China Heights is proud to present a dual showcase of two complementary artists Kitty Callaghan & Luca Blasonato. Both artist work within the abstract realms of painting and collage, with the primary focusing being on a non-linear narrative, told through the reinterpretation of forgotten history, both personal and observed.
Kitty Callaghan
"My works are a shrine to the books I love to collect, after gathering dust in my home and on the street, in the charity book shops and the images I stumble across when I least expect it. I hope to tell a different story through placing these images in new settings inside my works, maybe an unexpected one and for their stories to live on, rather than stuck on a bookshelf somewhere.
In steadfastly collecting photo books and magazines for over 10 years now, predominantly from the 1950’s onwards, it’s interesting to me to see how the photo books, magazines, and westernised/mass media in general’s tone and focus has shifted over this time, and something I often wonder about in terms of the future of printed matter given books are becoming rarer in the world we live in, in comparison."
Luca Blasonato
"Inspiration for my paintings comes through responding to the everyday experience and the responsive play with materials. I look at a lot of organically formed images just in everyday life working in a forensic approach, archiving and taking photos of things I see on the street, also working from images online, magazines and movies and then putting them in the painted realm.

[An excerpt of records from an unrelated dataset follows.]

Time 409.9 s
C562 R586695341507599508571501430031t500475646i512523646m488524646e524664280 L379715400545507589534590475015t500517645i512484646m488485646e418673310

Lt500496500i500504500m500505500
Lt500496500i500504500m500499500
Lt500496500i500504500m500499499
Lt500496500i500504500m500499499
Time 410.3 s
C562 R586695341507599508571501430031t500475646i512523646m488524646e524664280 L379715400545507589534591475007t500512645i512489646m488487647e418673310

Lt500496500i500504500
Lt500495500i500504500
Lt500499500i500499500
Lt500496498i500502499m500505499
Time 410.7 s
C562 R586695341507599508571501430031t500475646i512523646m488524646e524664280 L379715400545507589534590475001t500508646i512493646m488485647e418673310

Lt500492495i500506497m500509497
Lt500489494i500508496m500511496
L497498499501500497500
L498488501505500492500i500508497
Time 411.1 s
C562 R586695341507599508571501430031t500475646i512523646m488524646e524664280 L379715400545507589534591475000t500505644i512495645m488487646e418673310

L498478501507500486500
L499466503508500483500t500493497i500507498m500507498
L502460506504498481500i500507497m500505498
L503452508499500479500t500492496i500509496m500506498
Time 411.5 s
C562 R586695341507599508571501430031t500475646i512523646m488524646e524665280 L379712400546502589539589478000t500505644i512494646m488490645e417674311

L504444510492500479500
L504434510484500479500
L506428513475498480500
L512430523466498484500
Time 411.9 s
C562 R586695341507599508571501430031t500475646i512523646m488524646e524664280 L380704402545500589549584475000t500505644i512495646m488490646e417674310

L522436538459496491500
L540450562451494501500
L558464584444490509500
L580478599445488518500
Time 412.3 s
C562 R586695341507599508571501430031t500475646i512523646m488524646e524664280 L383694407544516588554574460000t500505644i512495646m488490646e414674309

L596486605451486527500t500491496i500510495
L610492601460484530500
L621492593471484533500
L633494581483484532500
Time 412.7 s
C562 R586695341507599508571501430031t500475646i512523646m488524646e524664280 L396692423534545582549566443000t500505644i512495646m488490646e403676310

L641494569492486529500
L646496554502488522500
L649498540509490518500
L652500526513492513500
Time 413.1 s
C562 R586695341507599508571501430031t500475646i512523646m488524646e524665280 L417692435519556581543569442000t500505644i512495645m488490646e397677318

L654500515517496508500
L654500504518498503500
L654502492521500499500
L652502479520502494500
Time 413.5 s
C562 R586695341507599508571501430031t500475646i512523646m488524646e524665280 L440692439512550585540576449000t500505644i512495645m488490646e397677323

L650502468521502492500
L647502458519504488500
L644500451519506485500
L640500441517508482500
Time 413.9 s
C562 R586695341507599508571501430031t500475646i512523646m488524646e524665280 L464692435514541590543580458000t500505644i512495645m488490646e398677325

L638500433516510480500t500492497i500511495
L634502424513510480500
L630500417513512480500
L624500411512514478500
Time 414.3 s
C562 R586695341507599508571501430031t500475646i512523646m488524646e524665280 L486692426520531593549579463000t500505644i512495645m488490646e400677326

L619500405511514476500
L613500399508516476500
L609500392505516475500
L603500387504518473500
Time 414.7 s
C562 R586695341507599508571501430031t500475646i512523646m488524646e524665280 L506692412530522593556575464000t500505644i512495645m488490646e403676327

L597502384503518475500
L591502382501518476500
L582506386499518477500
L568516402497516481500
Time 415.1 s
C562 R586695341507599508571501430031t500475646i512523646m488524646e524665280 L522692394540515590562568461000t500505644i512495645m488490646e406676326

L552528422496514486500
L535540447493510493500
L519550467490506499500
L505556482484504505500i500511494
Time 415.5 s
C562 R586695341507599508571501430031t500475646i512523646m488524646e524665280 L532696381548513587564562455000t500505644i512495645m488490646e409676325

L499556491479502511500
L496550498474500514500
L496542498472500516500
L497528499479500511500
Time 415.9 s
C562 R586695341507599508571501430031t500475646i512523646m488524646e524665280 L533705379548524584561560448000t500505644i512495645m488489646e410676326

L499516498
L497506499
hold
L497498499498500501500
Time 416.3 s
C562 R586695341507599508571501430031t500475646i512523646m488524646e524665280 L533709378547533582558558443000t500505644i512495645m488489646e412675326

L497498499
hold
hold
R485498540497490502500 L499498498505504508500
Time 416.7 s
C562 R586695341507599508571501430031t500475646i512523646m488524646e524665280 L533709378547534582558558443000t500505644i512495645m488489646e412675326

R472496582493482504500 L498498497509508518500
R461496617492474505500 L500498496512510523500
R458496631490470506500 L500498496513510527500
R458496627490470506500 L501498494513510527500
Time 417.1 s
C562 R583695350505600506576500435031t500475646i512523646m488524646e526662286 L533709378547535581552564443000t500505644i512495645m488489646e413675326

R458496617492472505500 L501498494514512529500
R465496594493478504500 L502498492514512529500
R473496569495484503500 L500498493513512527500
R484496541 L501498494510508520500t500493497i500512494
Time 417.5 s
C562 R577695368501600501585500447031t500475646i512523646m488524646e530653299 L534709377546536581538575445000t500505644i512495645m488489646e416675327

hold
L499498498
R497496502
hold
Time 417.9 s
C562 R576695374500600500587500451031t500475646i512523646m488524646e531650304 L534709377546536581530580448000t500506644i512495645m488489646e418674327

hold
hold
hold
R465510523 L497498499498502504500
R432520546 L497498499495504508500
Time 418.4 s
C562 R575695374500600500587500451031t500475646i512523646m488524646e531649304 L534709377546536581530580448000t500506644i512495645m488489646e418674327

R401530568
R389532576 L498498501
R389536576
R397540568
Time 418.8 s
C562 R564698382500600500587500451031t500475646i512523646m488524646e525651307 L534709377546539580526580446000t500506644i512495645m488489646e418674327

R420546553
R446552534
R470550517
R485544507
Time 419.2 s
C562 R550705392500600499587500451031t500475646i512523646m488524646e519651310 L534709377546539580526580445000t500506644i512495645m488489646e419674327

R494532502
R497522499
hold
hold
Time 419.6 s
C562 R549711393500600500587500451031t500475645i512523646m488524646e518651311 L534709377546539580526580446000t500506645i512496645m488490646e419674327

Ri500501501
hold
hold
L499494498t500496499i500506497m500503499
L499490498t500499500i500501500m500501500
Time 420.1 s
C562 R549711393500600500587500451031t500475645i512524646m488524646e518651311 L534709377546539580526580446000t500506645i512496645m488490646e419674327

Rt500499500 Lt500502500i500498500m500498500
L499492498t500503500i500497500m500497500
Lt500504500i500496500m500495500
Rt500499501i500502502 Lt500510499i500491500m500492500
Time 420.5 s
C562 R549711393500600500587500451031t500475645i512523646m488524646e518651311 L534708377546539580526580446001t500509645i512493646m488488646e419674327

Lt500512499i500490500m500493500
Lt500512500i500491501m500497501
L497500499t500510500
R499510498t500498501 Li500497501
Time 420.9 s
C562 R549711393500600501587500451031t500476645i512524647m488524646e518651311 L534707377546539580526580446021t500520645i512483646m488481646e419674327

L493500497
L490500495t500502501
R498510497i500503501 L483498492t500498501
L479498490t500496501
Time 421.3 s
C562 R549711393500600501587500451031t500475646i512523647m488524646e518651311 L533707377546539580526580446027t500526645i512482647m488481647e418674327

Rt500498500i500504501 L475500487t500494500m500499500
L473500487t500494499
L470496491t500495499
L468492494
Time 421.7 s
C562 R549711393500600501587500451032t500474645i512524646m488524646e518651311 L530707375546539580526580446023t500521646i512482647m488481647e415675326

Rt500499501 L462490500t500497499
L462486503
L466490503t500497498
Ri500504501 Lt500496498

Within my own paintings, I am dissecting the work down into its basic elements. I am trying to create a sensory experience. Giving the maximum emotional effect with minimal paint application but appearing as a build-up painted image.
This series of works have openness in the painting, not confining with a certain genre or style. They work in pairs, some representing landscapes, some are image paintings and others straight abstraction. But all coming from a similar place no matter how the image differs. A focus on what I want my paintings to look and feel like to my audience, not giving answers but raising questions and having an emotional effect on them. the decisions made to leave a painting in the essence of discovery demonstrating intellectual flexibility. Restraining as a tool of subtraction and form of mark-making."